Pengajuan pembatalan perkawinan (Pasal 72):


Suami atau isteri dapat mengajukan permohonan pembatalan perkawinan apabila:
-Perkawinan dilangsungkan di bawah ancaman yang melanggar hukum
-Terjadi penipuan atau salah sangka mengenai diri suami atau isteri (misal: suami mengaku
tidak beristeri tetapi sebenarnya masih beristeri)
•Apabila ancaman telah berhenti atau yang bersalah sangka menyadari keadaannya tetapi
dalam jangka waktu 6 bulan setelah itu masih tetap hidup sebagai suami isteri, maka hak
pembatalan perkawinan gugur.

Pihak-pihak yang dapat mengajukan permohonan pembatalan


perkawinan (pasal 73):
-Para keluarga dalam garis keturunan lurus ke atas dan ke bawah dari suami atau isteri
-Suami atau isteri
-Pejabat yang berwenang
-Para pihak yang berkepentingan

Keberlakuan Pembatalan Perkawinan (Pasal 74)

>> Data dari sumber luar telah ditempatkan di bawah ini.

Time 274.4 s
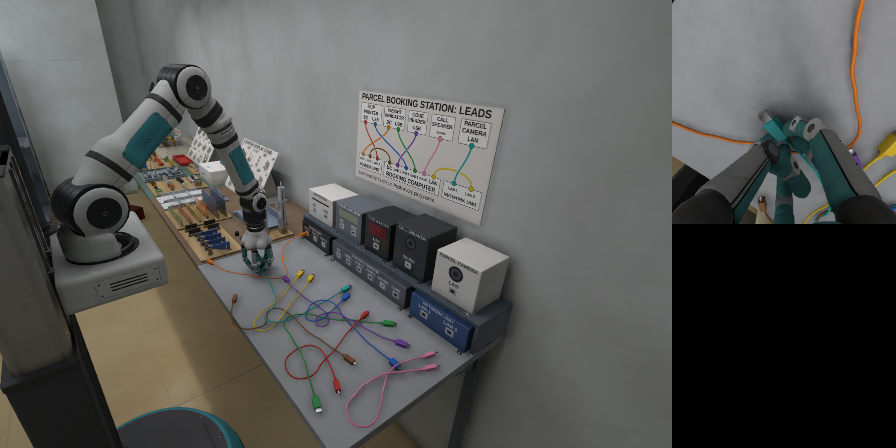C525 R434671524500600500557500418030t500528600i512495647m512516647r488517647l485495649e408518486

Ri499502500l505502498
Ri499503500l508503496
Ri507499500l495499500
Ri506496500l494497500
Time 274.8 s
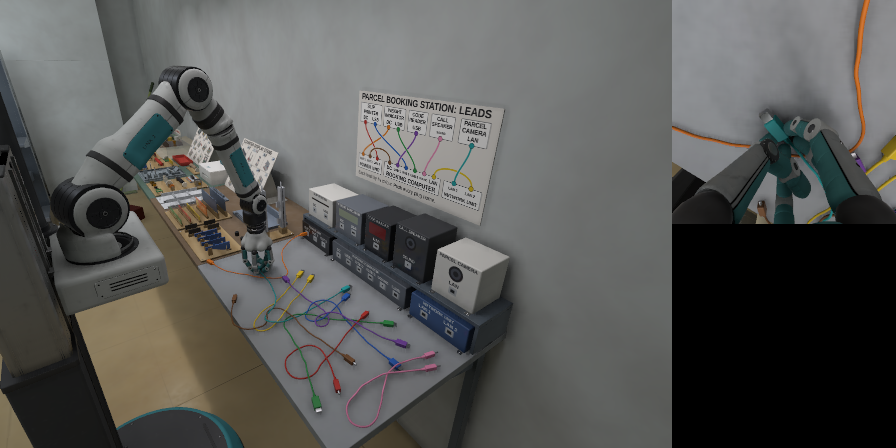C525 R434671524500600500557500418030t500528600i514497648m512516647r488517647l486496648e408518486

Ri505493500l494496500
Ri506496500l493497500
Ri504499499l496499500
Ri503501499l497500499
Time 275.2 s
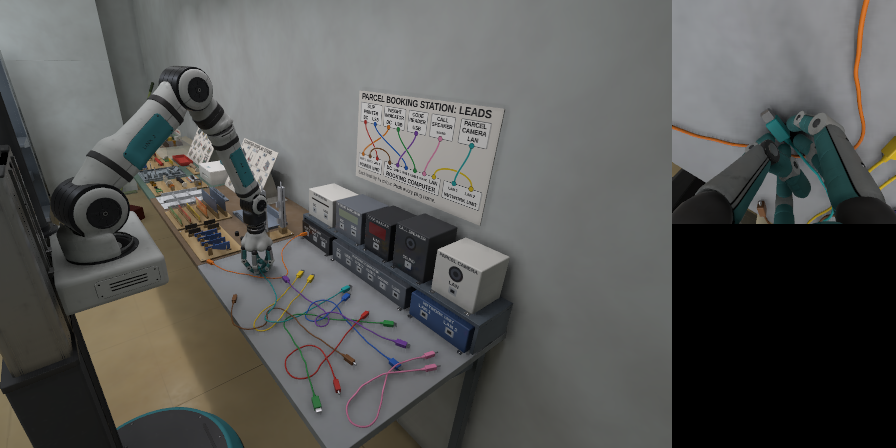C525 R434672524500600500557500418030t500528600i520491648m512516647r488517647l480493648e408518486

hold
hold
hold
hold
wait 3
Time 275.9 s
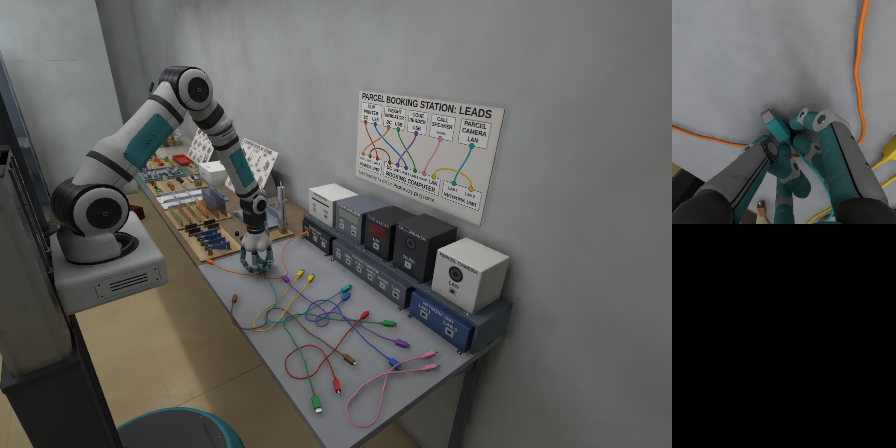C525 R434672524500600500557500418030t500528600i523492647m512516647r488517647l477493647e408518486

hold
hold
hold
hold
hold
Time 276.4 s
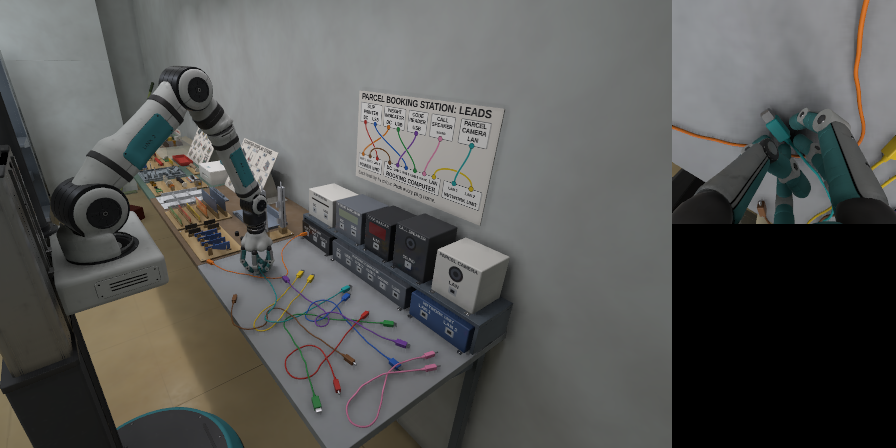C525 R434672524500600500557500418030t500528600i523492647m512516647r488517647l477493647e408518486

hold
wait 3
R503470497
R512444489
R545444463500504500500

-Batalnya perkawinan dimulai setelah putusan PA mempunyai kekuatan hukum tetap dan
berlaku sejak saat berlangsungnya perkawinan

Akibat Pembatalan Perkawinan (Pasal 75-76)


1. Tidak Berlaku Surut terhadap :
-Perkawinan yang batal karena suami atau isteri murtad
Anak-anak yang dilahirkan dari perkawinan tsb
-Pihak ketiga sepanjang mereka memperoleh hak-hak dengan beritikad baik

2. Tidak akan memutuskan hubungan hukum antara anak dengan orangtuanya.